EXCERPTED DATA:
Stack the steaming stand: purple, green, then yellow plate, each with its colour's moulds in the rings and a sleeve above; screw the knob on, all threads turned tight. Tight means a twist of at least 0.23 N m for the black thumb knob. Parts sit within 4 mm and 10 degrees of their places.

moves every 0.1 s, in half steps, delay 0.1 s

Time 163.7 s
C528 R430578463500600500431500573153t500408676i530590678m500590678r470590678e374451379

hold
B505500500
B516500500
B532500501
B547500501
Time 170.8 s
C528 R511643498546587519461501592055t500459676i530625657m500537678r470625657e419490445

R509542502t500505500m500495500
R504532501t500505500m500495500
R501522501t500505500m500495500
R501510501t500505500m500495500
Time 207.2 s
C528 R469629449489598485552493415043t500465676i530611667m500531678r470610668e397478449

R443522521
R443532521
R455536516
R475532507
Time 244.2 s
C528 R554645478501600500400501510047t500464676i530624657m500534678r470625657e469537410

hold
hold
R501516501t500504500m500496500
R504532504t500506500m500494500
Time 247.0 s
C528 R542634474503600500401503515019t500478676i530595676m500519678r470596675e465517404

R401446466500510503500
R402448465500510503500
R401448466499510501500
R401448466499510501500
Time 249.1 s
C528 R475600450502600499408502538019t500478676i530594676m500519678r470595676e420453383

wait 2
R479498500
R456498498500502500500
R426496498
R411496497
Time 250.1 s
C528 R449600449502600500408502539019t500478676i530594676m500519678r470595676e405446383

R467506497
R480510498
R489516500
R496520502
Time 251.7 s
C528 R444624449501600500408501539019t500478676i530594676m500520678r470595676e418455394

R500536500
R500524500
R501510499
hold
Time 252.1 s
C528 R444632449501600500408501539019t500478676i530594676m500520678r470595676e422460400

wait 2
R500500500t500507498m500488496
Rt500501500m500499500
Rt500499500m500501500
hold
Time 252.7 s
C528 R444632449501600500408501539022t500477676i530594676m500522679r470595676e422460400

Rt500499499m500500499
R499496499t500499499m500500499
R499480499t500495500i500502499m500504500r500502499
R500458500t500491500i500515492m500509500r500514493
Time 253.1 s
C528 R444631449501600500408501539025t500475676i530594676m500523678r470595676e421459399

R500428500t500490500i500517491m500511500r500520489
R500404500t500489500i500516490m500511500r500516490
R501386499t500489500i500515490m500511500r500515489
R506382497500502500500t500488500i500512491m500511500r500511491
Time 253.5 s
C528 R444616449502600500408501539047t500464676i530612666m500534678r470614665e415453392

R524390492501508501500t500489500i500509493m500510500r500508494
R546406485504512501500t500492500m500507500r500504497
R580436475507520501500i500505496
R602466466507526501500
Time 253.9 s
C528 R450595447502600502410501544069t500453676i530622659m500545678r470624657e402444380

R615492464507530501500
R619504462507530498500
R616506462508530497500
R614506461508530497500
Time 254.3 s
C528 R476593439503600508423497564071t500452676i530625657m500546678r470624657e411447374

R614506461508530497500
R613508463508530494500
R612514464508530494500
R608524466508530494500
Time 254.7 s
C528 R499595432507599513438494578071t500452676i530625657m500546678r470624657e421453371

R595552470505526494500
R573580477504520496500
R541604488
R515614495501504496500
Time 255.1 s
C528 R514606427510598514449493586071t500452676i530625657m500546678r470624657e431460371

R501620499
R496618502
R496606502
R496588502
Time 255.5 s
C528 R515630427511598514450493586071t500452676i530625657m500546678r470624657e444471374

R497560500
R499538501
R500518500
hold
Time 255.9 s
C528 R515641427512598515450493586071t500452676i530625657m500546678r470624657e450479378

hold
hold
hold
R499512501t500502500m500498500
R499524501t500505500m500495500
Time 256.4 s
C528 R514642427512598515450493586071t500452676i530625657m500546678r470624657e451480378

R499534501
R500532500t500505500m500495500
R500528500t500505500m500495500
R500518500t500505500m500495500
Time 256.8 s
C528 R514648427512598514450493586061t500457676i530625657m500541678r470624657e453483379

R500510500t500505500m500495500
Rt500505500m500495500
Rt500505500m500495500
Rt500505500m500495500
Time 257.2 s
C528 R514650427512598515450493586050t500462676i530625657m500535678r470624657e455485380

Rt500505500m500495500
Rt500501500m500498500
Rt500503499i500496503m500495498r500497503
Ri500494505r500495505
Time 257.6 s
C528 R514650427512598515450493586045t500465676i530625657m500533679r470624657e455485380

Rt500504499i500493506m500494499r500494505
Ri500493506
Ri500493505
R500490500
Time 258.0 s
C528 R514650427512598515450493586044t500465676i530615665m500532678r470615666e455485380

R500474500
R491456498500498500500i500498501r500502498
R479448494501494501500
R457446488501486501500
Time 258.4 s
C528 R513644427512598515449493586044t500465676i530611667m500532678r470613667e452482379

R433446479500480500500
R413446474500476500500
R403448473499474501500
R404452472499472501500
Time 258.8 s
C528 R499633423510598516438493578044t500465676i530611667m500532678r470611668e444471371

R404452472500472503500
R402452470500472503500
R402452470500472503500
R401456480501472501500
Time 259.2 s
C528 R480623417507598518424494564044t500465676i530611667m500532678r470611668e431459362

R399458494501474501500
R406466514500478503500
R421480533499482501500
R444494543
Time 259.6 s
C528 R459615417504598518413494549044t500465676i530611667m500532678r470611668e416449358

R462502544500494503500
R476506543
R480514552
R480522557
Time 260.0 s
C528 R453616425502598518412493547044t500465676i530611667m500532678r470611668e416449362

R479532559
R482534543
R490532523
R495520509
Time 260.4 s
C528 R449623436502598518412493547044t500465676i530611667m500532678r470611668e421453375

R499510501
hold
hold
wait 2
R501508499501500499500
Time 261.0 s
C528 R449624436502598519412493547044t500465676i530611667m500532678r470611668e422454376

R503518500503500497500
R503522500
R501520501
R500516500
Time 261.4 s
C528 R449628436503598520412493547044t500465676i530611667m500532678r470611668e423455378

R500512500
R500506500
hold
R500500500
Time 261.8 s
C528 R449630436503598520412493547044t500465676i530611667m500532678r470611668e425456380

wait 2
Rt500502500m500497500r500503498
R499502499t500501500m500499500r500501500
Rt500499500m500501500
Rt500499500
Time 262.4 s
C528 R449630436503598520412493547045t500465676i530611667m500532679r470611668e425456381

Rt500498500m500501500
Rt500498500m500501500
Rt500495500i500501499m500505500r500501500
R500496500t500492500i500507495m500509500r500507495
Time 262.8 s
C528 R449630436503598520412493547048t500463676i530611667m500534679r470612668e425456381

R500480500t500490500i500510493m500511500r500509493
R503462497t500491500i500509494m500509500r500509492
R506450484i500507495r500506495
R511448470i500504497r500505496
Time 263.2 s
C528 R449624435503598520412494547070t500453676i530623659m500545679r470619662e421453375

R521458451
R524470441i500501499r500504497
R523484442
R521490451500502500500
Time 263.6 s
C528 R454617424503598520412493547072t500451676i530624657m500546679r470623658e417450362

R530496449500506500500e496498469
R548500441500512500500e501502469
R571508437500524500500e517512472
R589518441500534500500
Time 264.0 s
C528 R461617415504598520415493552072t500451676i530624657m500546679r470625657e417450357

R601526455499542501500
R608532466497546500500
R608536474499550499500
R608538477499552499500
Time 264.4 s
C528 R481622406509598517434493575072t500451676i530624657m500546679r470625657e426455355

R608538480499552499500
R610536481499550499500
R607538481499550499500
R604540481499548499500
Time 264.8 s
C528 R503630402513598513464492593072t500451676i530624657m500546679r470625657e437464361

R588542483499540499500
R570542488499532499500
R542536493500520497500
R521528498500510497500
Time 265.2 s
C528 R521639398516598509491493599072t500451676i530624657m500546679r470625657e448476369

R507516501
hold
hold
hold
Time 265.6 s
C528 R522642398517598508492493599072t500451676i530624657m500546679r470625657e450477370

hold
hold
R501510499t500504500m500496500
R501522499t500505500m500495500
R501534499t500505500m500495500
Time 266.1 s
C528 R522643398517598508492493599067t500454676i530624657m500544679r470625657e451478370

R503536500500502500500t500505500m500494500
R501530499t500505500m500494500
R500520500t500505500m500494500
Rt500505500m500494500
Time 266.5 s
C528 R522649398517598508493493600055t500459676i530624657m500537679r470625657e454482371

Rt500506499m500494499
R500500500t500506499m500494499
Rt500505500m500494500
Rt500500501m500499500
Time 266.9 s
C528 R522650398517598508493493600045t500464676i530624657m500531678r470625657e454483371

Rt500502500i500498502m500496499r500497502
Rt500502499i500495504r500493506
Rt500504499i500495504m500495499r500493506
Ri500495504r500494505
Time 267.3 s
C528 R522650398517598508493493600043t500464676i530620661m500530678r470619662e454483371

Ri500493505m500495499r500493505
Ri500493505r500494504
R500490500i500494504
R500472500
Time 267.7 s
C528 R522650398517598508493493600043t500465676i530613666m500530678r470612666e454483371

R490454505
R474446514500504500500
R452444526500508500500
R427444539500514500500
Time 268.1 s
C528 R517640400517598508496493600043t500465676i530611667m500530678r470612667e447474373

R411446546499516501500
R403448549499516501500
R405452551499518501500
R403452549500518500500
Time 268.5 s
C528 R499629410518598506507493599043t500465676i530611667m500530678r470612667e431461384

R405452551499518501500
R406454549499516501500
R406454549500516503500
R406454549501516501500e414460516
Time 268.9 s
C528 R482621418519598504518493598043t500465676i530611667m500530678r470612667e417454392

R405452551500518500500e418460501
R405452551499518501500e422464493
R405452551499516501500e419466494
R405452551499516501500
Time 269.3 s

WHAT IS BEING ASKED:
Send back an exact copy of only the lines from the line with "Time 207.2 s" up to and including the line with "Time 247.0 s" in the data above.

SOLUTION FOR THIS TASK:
Time 207.2 s
C528 R469629449489598485552493415043t500465676i530611667m500531678r470610668e397478449

R443522521
R443532521
R455536516
R475532507
Time 244.2 s
C528 R554645478501600500400501510047t500464676i530624657m500534678r470625657e469537410

hold
hold
R501516501t500504500m500496500
R504532504t500506500m500494500
Time 247.0 s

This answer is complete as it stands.